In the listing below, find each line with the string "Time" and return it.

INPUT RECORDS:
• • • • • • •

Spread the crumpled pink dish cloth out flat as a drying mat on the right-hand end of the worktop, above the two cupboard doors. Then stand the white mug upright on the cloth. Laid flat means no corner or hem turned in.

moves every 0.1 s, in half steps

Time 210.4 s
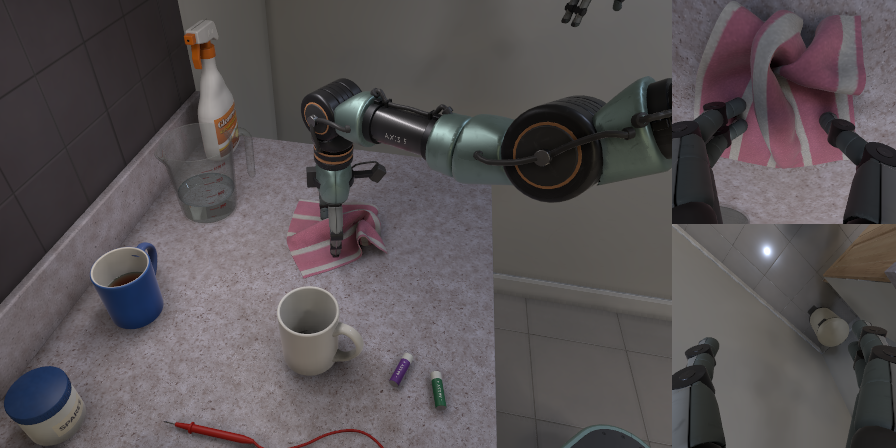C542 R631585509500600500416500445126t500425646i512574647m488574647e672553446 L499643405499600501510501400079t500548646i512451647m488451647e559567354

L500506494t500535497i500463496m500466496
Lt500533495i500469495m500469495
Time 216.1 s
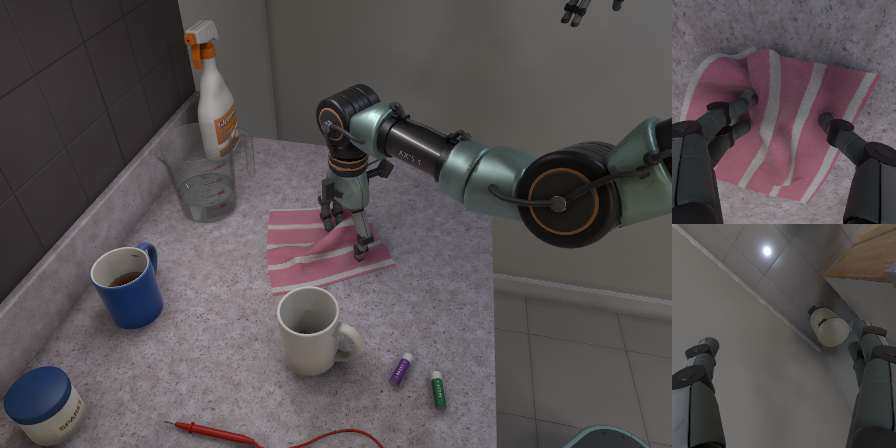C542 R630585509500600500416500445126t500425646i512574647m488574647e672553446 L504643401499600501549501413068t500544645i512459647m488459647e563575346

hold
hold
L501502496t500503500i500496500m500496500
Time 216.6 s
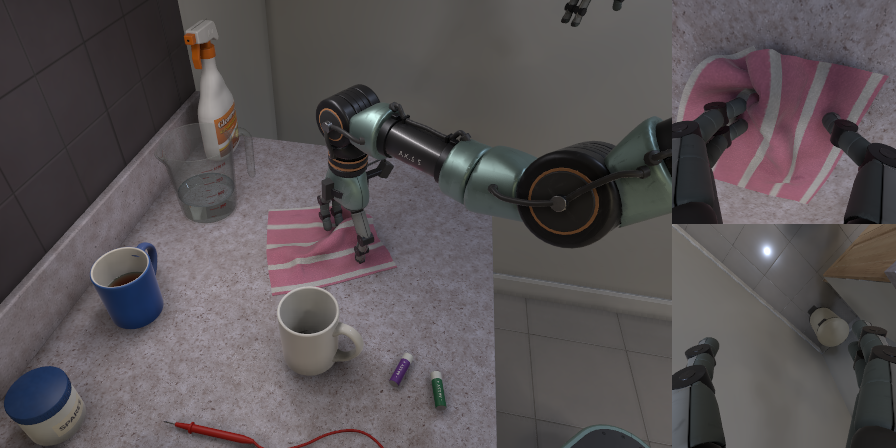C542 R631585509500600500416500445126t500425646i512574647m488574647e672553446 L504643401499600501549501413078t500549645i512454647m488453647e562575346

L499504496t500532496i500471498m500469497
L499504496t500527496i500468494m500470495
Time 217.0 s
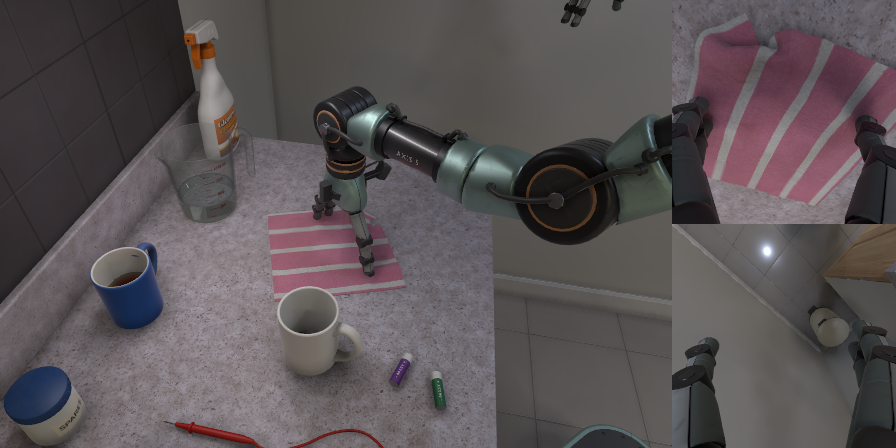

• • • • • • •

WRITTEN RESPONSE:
Time 210.4 s
Time 216.1 s
Time 216.6 s
Time 217.0 s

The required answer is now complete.